Aisha maintains a plain stance about the hygiene excuse often put forward, and having studied medical in the past, she stresses on the unrealistic expectations of body hair removal:
“The hygiene defense is such a popular cop-out. If only it was actually backed up by medical evidence. There is nothing intrinsically dirty about body hair but, personally, I find it interesting how sexual mores, anxieties about puberty/sexual maturity as well as the adult body (especially the female adult body) or what it represents mingle to form the bizarre idea that there is something uniquely dirty about the hair in our pubic region and armpits. As if our pheromones would magically disappear if the hair itself were gone and all their effects along with them. It's hair removal that exposes the skin to potential for infection.”
“Back when I was studying for my dental degree, we learned hair is an organ of the body's integumentary system and it serves several purposes from providing cushioning to wicking up excess sweat and preventing the bacterial growth that could otherwise feed on it. Does that sound like the secret to good hygiene is its removal? If you think your armpits or crotch smell, the answer is a shower — not a shave or wax.”

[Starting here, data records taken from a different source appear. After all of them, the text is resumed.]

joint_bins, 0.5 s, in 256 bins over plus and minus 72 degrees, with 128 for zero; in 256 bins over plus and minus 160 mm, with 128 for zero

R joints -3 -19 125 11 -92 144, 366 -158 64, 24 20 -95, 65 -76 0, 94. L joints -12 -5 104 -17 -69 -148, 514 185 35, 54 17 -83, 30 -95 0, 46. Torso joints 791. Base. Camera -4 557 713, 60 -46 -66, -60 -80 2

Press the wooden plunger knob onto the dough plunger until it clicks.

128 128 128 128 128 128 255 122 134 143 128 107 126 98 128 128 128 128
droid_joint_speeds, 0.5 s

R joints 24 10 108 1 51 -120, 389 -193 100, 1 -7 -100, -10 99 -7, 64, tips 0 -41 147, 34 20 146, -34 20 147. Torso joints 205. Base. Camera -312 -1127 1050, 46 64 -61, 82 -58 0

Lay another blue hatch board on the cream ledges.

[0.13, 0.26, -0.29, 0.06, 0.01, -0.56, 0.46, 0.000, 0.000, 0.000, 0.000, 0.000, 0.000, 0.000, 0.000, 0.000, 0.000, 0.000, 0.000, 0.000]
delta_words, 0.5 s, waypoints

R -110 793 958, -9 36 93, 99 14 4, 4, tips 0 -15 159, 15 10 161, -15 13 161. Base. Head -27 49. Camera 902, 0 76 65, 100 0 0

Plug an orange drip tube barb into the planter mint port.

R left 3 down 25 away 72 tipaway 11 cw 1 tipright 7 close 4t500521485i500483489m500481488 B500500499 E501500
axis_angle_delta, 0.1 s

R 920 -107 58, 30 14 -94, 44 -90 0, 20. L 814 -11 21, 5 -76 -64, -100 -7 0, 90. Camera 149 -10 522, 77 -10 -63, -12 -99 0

She also mentions another biological — or perhaps psychological — importance of hair that's often overlooked. Referring to Ashley Montagu’s book, Touching, she says that hair plays an important role in the tactile perception of the skin.
“We know each hair follicle is embedded in its own bundle of nerve endings (no wonder removal hurts so much!) I like to think of it like this: the skin is a blind organ but hair is one of the ways it ‘sees’ or feels the world around it. Why would I want to rob it of that?”

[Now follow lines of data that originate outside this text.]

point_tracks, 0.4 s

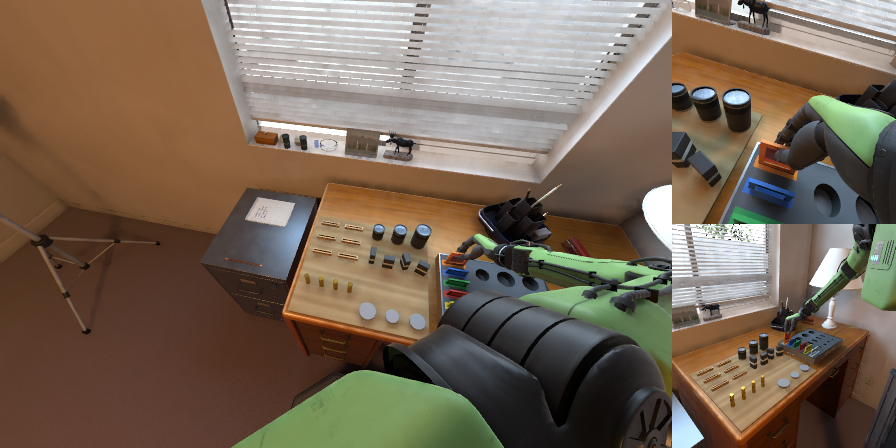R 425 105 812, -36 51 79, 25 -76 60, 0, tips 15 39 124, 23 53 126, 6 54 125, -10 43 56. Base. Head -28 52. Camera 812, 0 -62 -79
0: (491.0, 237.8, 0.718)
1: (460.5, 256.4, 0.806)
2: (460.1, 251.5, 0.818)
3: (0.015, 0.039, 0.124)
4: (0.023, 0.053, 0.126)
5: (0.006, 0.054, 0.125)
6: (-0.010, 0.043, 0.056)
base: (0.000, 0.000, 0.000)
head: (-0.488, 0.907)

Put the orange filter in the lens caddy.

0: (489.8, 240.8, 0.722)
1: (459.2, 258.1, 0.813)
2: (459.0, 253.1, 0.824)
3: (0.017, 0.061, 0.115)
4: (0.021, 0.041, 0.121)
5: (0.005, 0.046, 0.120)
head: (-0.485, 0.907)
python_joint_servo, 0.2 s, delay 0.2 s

All that being said, it would be a lie if I didn't say that the reason I was scared of moving away from Karachi, apart from the people and food, was the woman who came to wax me every month.

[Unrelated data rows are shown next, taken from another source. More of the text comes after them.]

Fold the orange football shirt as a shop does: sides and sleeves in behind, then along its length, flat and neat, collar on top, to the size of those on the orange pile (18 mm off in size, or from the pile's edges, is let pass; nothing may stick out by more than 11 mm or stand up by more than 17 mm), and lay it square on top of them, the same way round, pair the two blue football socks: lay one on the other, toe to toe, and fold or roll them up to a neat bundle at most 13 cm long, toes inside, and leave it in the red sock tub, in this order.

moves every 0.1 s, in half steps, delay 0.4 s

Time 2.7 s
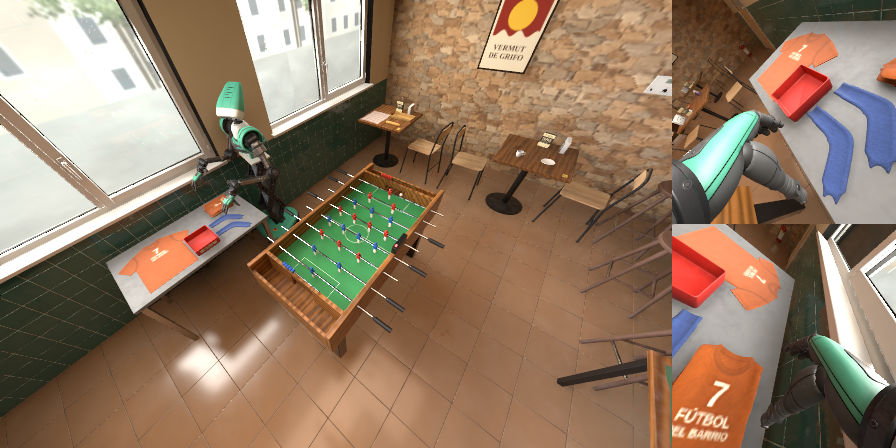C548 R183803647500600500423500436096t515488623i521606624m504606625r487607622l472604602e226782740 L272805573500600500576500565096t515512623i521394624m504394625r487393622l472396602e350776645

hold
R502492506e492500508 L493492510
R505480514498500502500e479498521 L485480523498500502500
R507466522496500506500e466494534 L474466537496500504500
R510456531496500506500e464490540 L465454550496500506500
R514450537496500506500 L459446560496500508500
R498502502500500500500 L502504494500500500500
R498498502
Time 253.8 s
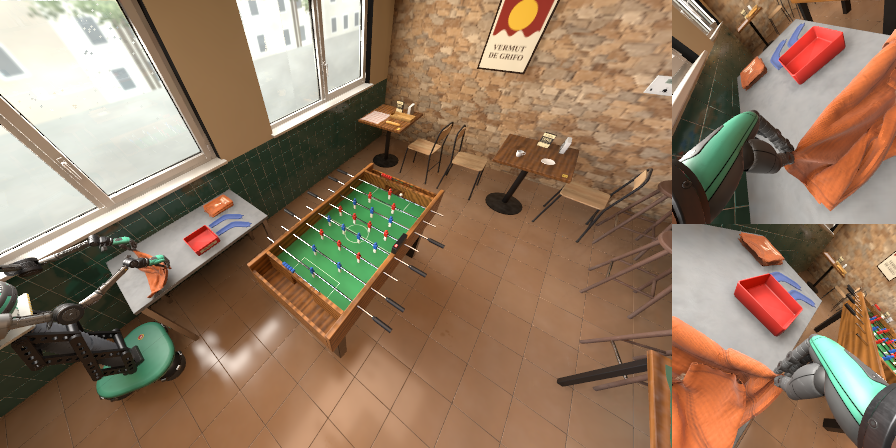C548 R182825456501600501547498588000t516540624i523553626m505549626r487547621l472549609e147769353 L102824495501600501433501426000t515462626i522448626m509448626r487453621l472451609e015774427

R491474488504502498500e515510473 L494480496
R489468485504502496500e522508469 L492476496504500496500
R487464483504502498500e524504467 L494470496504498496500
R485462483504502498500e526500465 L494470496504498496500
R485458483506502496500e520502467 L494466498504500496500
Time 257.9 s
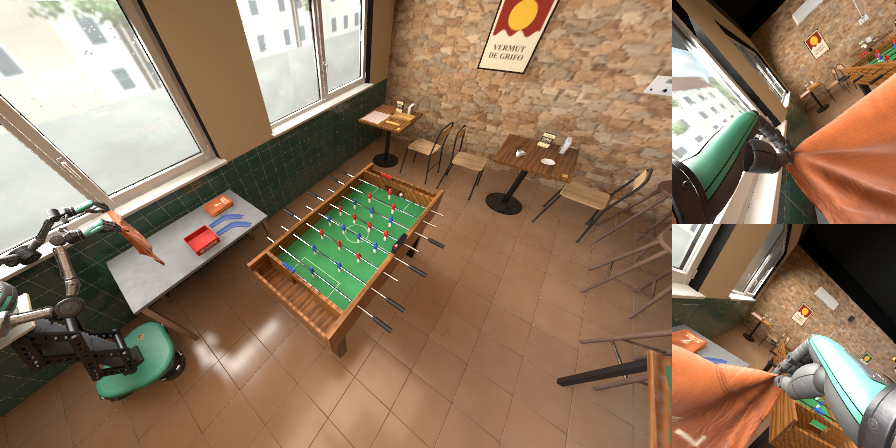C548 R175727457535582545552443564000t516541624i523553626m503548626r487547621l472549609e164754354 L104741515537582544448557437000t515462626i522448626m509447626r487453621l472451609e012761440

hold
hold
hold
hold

The woman who comes over to make me hairless has the most progressive views, whether about inflation, religious minorities or even the Dam Fund, so maybe I had used those intellectually-lit but painful 30 minutes as an excuse to remove body hair, because I try to question my conditioning each day. Though her politics are usually on point, I cannot engage with her on the politics of body hair because that’s her bread and butter.
Maybe being away from home will make me more comfortable with not shaving my legs and arms, at least while the winter stays. In summer, time shall tell if patriarchy wins and I lose, because — to tamper with the Divine Comedy — “Abandon hope all ye who have body hair.”